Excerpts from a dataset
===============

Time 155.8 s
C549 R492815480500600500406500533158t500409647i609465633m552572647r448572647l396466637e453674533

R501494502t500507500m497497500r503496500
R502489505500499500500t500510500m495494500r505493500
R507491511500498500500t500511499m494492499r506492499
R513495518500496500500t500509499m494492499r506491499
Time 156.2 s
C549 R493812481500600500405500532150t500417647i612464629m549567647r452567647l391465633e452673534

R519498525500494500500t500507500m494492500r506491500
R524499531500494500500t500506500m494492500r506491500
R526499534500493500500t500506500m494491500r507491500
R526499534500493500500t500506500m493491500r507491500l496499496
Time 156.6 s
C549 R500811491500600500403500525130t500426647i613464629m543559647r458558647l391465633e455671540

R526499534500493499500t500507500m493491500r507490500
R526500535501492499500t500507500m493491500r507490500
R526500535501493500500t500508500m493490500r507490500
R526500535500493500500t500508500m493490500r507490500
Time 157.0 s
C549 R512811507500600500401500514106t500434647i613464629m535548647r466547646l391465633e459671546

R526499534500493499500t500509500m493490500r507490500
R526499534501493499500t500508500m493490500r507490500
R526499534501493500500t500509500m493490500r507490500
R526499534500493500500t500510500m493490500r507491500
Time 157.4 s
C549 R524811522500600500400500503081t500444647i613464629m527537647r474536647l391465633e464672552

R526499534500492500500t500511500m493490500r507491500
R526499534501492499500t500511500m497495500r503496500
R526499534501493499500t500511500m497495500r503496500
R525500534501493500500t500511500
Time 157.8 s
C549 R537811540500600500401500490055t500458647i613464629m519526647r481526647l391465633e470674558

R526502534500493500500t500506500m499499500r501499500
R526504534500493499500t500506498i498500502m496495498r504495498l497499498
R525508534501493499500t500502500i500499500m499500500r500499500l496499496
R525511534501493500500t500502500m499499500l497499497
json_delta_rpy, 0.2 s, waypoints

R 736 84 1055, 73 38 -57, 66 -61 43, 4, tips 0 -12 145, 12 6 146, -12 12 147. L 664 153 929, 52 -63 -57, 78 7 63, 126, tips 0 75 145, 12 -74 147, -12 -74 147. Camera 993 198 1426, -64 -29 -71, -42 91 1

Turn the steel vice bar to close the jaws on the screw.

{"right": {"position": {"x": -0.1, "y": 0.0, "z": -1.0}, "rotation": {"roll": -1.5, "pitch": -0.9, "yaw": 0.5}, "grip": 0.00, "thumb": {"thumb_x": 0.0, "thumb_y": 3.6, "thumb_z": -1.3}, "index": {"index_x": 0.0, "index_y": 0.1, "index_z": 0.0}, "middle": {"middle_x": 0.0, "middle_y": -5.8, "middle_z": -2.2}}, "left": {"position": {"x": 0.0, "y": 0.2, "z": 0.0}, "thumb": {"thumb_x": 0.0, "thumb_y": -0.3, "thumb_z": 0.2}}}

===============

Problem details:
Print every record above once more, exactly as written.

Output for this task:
Time 155.8 s
C549 R492815480500600500406500533158t500409647i609465633m552572647r448572647l396466637e453674533

R501494502t500507500m497497500r503496500
R502489505500499500500t500510500m495494500r505493500
R507491511500498500500t500511499m494492499r506492499
R513495518500496500500t500509499m494492499r506491499
Time 156.2 s
C549 R493812481500600500405500532150t500417647i612464629m549567647r452567647l391465633e452673534

R519498525500494500500t500507500m494492500r506491500
R524499531500494500500t500506500m494492500r506491500
R526499534500493500500t500506500m494491500r507491500
R526499534500493500500t500506500m493491500r507491500l496499496
Time 156.6 s
C549 R500811491500600500403500525130t500426647i613464629m543559647r458558647l391465633e455671540

R526499534500493499500t500507500m493491500r507490500
R526500535501492499500t500507500m493491500r507490500
R526500535501493500500t500508500m493490500r507490500
R526500535500493500500t500508500m493490500r507490500
Time 157.0 s
C549 R512811507500600500401500514106t500434647i613464629m535548647r466547646l391465633e459671546

R526499534500493499500t500509500m493490500r507490500
R526499534501493499500t500508500m493490500r507490500
R526499534501493500500t500509500m493490500r507490500
R526499534500493500500t500510500m493490500r507491500
Time 157.4 s
C549 R524811522500600500400500503081t500444647i613464629m527537647r474536647l391465633e464672552

R526499534500492500500t500511500m493490500r507491500
R526499534501492499500t500511500m497495500r503496500
R526499534501493499500t500511500m497495500r503496500
R525500534501493500500t500511500
Time 157.8 s
C549 R537811540500600500401500490055t500458647i613464629m519526647r481526647l391465633e470674558

R526502534500493500500t500506500m499499500r501499500
R526504534500493499500t500506498i498500502m496495498r504495498l497499498
R525508534501493499500t500502500i500499500m499500500r500499500l496499496
R525511534501493500500t500502500m499499500l497499497
json_delta_rpy, 0.2 s, waypoints

R 736 84 1055, 73 38 -57, 66 -61 43, 4, tips 0 -12 145, 12 6 146, -12 12 147. L 664 153 929, 52 -63 -57, 78 7 63, 126, tips 0 75 145, 12 -74 147, -12 -74 147. Camera 993 198 1426, -64 -29 -71, -42 91 1

Turn the steel vice bar to close the jaws on the screw.

{"right": {"position": {"x": -0.1, "y": 0.0, "z": -1.0}, "rotation": {"roll": -1.5, "pitch": -0.9, "yaw": 0.5}, "grip": 0.00, "thumb": {"thumb_x": 0.0, "thumb_y": 3.6, "thumb_z": -1.3}, "index": {"index_x": 0.0, "index_y": 0.1, "index_z": 0.0}, "middle": {"middle_x": 0.0, "middle_y": -5.8, "middle_z": -2.2}}, "left": {"position": {"x": 0.0, "y": 0.2, "z": 0.0}, "thumb": {"thumb_x": 0.0, "thumb_y": -0.3, "thumb_z": 0.2}}}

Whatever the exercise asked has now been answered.